Moho bishopi

Uit Wikipedia, de vrije encyclopedie
Moho bishopi
Status: Uitgestorven (1904)[1] (2023)
Moho bishopi
Taxonomische indeling
Rijk:Animalia (Dieren)
Stam:Chordata (Chordadieren)
Klasse:Aves (Vogels)
Orde:Passeriformes (Zangvogels)
Onderorde:Oscines (clade Passerida)
Familie:Mohoidae
Geslacht:Moho
Soort
Moho bishopi
(Rothschild, 1893)
Afbeeldingen op Wikimedia Commons Wikimedia Commons
Moho bishopi op Wikispecies Wikispecies
Portaal  Portaalicoon   Biologie
Vogels

Moho bishopi is de wetenschappelijke naam van de Bishops o'O, een vertegenwoordiger uit het geslacht Moho, dit is een groep vogelsoorten die in het Hawaïaans o'O's heten. Het is een uitgestorven zangvogel die endemisch was op het eiland Molokai (Hawaï).
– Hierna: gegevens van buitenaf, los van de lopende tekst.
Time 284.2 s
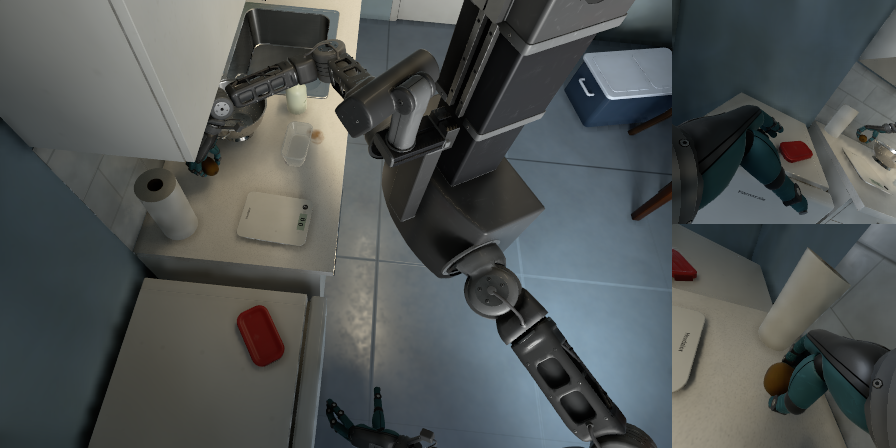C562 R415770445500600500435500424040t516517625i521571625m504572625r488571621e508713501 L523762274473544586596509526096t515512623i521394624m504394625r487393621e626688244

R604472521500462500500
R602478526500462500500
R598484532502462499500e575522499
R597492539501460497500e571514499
Kenmerken[bewerken | brontekst bewerken]

De Bishops o'O bereikte een lengte van 29 centimeter. De staart was ongeveer 10 centimeter lang. Het verenkleed was overwegend zwart. Bij het oor, onder de vleugels en de onderstaartdekveren, waren plukjes met gele veren (zie afbeelding).

Leefwijze[bewerken | brontekst bewerken]

Over zijn leefgewoonten is weinig bekend. Voor zover men weet, voedde hij zich met nectar en bij voorkeur bloemen van Hawaïaanse Lobeliasoorten.

Verspreiding en leefgebied[bewerken | brontekst bewerken]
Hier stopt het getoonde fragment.